After you added a R component to the canvas first attach a datasource. I added the BestRun_Demo data and selected the Store ID column.
Once your are in the script of the R component you can enter commands and in the console you get information. For example if you type in this command
summary(BestRun_Demo)
Then the console will give you the following answer.
But the goal today is to see if we can create a nice graph. For that you have libraries available in R. one of those libraries is ggplot which is to create visuals. Lets just start with a basic command for a graph to create a scatter plot where we map Gross Margin vs Discount. We do expact that there is a relation between the two.
library(ggplot2)
ggplot(BestRun_Demo, aes(x=`Gross Margin`, y=`Discount`)) +
geom_point() + geom_smooth()
Using geom_smoot you can add a trendline with a confidence level (the shaded area). In this case it does not look that impressive. The data seems to be grouped and the trendline is not really a good fit to the data.
Kmeans
To create groups we will use Kmeans.
This is the definition of k-means
K-means clustering is a simple unsupervised learning algorithm that is used to solve clustering problems. It follows a simple procedure of classifying a given data set into a number of clusters, defined by the letter "k," which is fixed beforehand. The clusters are then positioned as points and all observations or data points are associated with the nearest cluster, computed, adjusted and then the process starts over using the new adjustments until a desired result is reached.
K-means clustering has uses in search engines, market segmentation, statistics and even astronomy.
Source: Technopedia: https://www.techopedia.com/definition/32057/k-means-clustering
So a simple way to group into clusters, you have to tell it how many groups you expect.
We want to group based on the Gross Margin the Discount and the ratio between the two. The latter because the cloud seems to be diagonal and a ratio will help Kmeans to group the dots more diagonally. Note that I use a function scale to set the kmeandata. This will get everything to the same scale. That avoids the issue that larger numbers in a dimension have a larger impact.
Finally in the ggplot I use factor to tell ggplot that this is not a continuous variable but 4 separate categories.
BestRun_Demo$ratio <- BestRun_Demo$`Gross Margin` / BestRun_Demo$Discount
kmeandata <- BestRun_Demo[,c(3,4,7)]
kmeandata <- scale(kmeandata) #standardize variables
kmeancluster <- kmeans(kmeandata, 5, nstart = 20)
ggplot(BestRun_Demo, aes(x=`Gross Margin`, y=`Discount`, color = factor(kmeancluster$cluster))) +
geom_point() + geom_smooth()
The result now shows for each group a separate color and the trendline has the same color as the group.

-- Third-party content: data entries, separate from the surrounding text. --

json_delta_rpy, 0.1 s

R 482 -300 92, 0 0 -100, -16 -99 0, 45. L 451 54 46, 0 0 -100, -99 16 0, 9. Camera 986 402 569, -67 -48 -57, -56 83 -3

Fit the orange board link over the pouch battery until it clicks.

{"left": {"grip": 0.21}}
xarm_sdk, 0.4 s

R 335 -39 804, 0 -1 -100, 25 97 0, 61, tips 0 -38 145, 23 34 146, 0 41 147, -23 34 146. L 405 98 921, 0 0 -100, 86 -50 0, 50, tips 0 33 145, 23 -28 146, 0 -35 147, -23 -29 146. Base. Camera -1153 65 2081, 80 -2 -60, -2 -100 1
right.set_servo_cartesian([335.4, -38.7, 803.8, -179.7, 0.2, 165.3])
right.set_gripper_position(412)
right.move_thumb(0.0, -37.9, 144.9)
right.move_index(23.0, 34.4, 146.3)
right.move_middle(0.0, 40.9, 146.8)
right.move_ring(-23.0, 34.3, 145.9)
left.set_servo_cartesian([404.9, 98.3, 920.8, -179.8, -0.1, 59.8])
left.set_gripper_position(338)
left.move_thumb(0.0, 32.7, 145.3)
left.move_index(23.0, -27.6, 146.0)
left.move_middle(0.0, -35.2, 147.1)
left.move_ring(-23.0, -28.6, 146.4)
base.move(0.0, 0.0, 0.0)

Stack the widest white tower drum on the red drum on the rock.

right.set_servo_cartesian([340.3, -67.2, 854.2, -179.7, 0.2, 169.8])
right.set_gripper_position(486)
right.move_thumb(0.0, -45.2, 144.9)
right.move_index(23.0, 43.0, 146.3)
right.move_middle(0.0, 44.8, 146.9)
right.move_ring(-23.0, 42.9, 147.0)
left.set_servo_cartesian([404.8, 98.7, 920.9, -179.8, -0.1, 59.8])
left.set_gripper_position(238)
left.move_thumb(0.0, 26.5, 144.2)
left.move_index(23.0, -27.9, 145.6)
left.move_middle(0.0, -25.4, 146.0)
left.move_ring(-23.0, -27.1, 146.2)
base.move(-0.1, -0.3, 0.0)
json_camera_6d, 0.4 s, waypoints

The trendlines also seem to fit the data better. Perhaps with the exception of the green group where the line connect two separate groups of dots. But for know we just go with that ?
Finalizing.
Now we got some nice grouping, some trendlines that make sense. Let’s finish this off with a title and create some segments. I will add a vertical line and a horizontal line as well, creating four areas based on the median of the Gross Margin and the Discount.
+ ggtitle("Gross Sales vs Disount")
+ geom_hline(yintercept = median(BestRun_Demo$`Discount`), linetype="dotted",
color = "blue", size=1.5)
+ geom_vline(xintercept = median(BestRun_Demo$`Gross Margin`), linetype="dotted",
color = "blue", size=1.5)
And this is the final product. A quite complex graph. Ggplot allows you to start with a graph and add more and more elements to the canvas. It’s a nice way to add this.
Final thoughts. With all of the libraries that are standard in the R server you have an large number of options that you can work out, not only can you create visuals, but additionally you can do some machine learning like kmeans. All in all there are a wealth of options available either in a story or in an analytic application
Full Code:
library(ggplot2)
BestRun_Demo$ratio <- BestRun_Demo$`Gross Margin` / BestRun_Demo$Discount
kmeandata <- BestRun_Demo[,c(3,4,7)]
kmeandata <- scale(kmeandata) #standardize variables
kmeancluster <- kmeans(kmeandata, 5, nstart = 20)
p <- ggplot(BestRun_Demo, aes(x=`Gross Margin`, y=`Discount`, color = factor(kmeancluster$cluster)))
p <- p + geom_point() + geom_smooth() + ggtitle("Gross Sales vs Disount")
p <- p + geom_vline(xintercept = median(BestRun_Demo$`Gross Margin`), linetype="dotted",
color = "blue", size=1.5)
p <- p + geom_hline(yintercept = median(BestRun_Demo$`Discount`), linetype="dotted",
color = "blue", size=1.5)
p